For the Year Ended December 31,
(Amount in thousands)
2001 2000 1999
Net cash provided by operating activities $ 538,534 $ 522,565 $ 463,292
Allocable to minority interests (Preferred Units) (31,737) (24,859)
Allocable to minority interests (common equity) (22,125) (20,635) (25,300)
Cash from operations allocable to our shareholders 484,672 477,071 437,992
Capital improvements to maintain our facilities:
Storage facilities (34,436) (32,410) (28,267)
Commercial properties (1,042) (613) (756)
Add back: minority interest share of capital
improvements to maintain facilities 1,267 728 1,269
Remaining operating cash flow available for
distributions to our shareholders 450,461 444,776 410,238
Distributions paid:
Preferred stock dividends (117,979) (100,138) (94,793)
Equity Stock, Series A dividends (19,455) (11,042)

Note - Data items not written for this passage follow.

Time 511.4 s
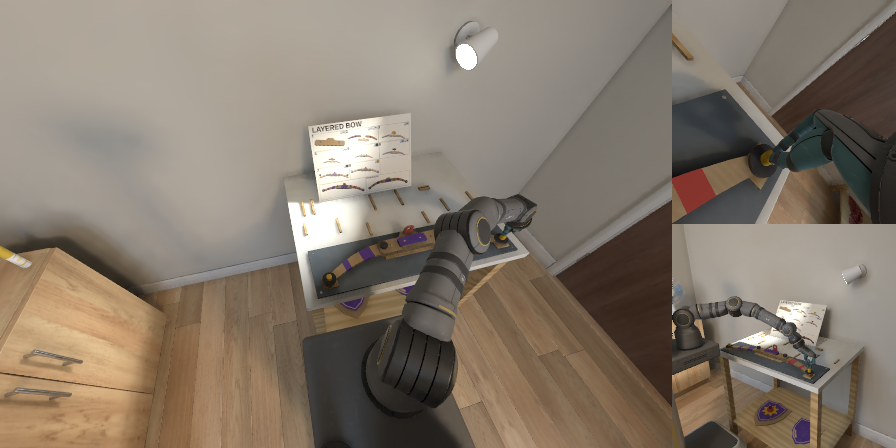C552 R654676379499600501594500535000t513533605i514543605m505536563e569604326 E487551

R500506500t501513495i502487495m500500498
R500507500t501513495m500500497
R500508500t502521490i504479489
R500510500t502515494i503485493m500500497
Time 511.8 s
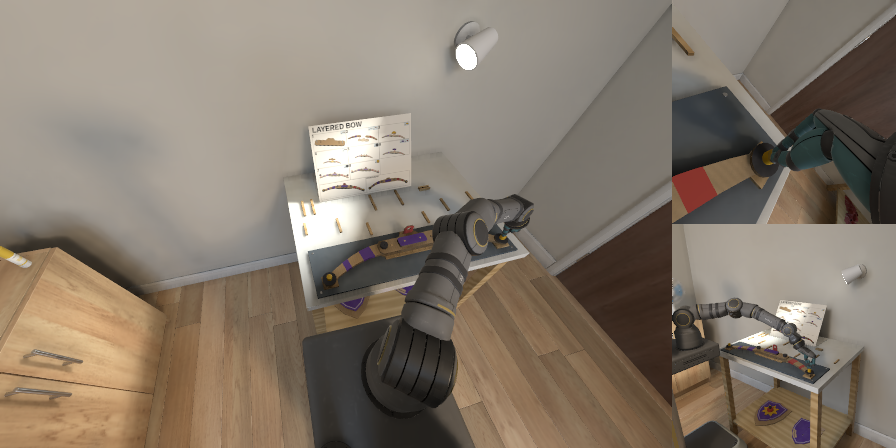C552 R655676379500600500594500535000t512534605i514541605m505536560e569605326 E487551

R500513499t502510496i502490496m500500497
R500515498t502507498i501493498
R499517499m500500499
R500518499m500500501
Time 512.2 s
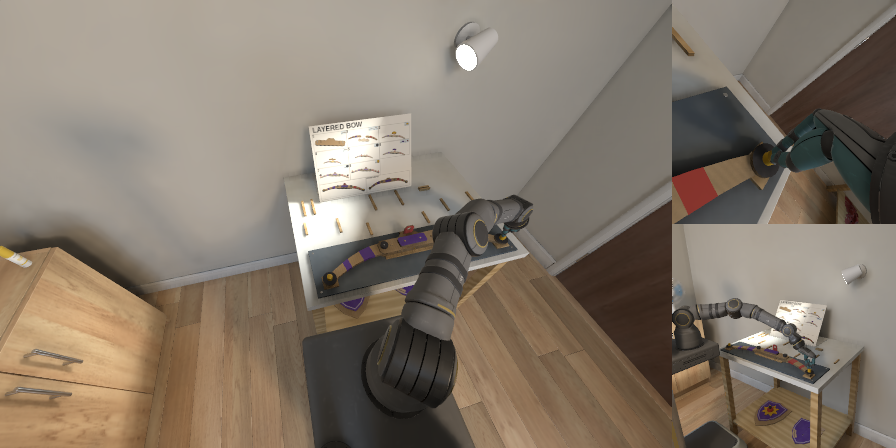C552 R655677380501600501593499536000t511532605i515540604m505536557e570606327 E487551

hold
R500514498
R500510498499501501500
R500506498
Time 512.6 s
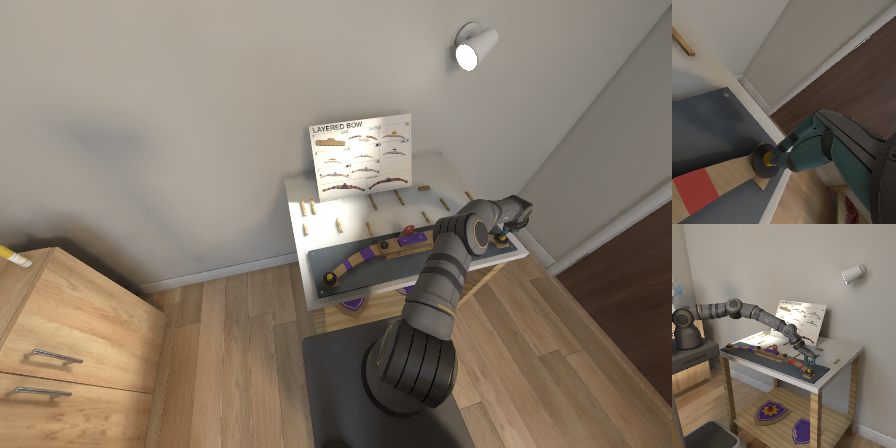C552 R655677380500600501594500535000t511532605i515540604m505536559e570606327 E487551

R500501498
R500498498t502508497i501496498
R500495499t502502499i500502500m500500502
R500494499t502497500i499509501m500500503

Regular distributions to Common and Class B shareholders (162,481) (115,460) (113,297)
Special distributions to Common and Class B shareholders
(a)
(42,115) (78,673) (82,086)
Cash available for principal payments on debt and reinvestment $ 108,431 $ 139,463 $ 120,062
(a) The special distribution for 2001 was declared in August 2001 and paid in September 2001. The special distribution for 2000 was declared
in August 2000 and paid in September 2000. The special distribution for 1999 was declared in 1999 and paid in January 2000. In each
instance, the special distribution enabled the Company to maintain its REIT status with respect to the distribution requirements.
Our financial profile is characterized by a low level of debt to total capitalization, increasing net income, increasing cash flow
from operations, and a conservative dividend payout ratio with respect to the common stock. We expect to fund our growth
strategies with cash on hand at December 31, 2001, internally generated retained cash flows, and proceeds from issuing equity
securities. In general, our current strategy is to continue to finance our growth with permanent capital; either common or preferred
equity. We have in the past used our $200 million line of credit as temporary “bridge” financing, and repaid those amounts with
internally generated cash flows and proceeds from the placement of permanent capital. As of December 31, 2001, outstanding
borrowings under our $200 million bank line of credit totaled $25 million. In addition, outstanding debt at December 31, 2001
totaled $143.6 million, consisting of mortgage debt of $23.8 million and unsecured debt of $119.8 million. By comparison, our
real estate facilities had a net book value of approximately $3.8 billion at December 31, 2001. Accordingly, our portfolio of real
estate facilities is substantially unencumbered.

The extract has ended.